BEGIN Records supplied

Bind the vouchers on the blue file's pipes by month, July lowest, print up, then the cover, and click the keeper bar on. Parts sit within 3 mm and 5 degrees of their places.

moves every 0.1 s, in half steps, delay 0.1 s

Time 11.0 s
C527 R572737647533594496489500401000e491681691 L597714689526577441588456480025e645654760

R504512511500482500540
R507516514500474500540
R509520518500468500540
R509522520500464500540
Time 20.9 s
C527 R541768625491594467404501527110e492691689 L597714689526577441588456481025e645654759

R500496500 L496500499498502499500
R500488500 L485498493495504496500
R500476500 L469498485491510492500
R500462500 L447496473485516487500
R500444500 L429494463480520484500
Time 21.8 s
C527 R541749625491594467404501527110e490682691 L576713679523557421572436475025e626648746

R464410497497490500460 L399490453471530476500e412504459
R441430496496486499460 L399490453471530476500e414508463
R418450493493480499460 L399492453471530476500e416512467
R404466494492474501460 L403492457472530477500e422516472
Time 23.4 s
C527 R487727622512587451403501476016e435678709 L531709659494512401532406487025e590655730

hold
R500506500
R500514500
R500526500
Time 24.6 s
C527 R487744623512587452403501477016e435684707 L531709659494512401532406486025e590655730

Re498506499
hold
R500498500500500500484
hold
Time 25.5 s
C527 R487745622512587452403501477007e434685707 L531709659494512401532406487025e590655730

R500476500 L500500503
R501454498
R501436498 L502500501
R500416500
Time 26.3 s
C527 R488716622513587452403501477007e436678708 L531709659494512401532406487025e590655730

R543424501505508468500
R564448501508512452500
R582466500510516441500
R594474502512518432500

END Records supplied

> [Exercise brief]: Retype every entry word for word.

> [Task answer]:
Bind the vouchers on the blue file's pipes by month, July lowest, print up, then the cover, and click the keeper bar on. Parts sit within 3 mm and 5 degrees of their places.

moves every 0.1 s, in half steps, delay 0.1 s

Time 11.0 s
C527 R572737647533594496489500401000e491681691 L597714689526577441588456480025e645654760

R504512511500482500540
R507516514500474500540
R509520518500468500540
R509522520500464500540
Time 20.9 s
C527 R541768625491594467404501527110e492691689 L597714689526577441588456481025e645654759

R500496500 L496500499498502499500
R500488500 L485498493495504496500
R500476500 L469498485491510492500
R500462500 L447496473485516487500
R500444500 L429494463480520484500
Time 21.8 s
C527 R541749625491594467404501527110e490682691 L576713679523557421572436475025e626648746

R464410497497490500460 L399490453471530476500e412504459
R441430496496486499460 L399490453471530476500e414508463
R418450493493480499460 L399492453471530476500e416512467
R404466494492474501460 L403492457472530477500e422516472
Time 23.4 s
C527 R487727622512587451403501476016e435678709 L531709659494512401532406487025e590655730

hold
R500506500
R500514500
R500526500
Time 24.6 s
C527 R487744623512587452403501477016e435684707 L531709659494512401532406486025e590655730

Re498506499
hold
R500498500500500500484
hold
Time 25.5 s
C527 R487745622512587452403501477007e434685707 L531709659494512401532406487025e590655730

R500476500 L500500503
R501454498
R501436498 L502500501
R500416500
Time 26.3 s
C527 R488716622513587452403501477007e436678708 L531709659494512401532406487025e590655730

R543424501505508468500
R564448501508512452500
R582466500510516441500
R594474502512518432500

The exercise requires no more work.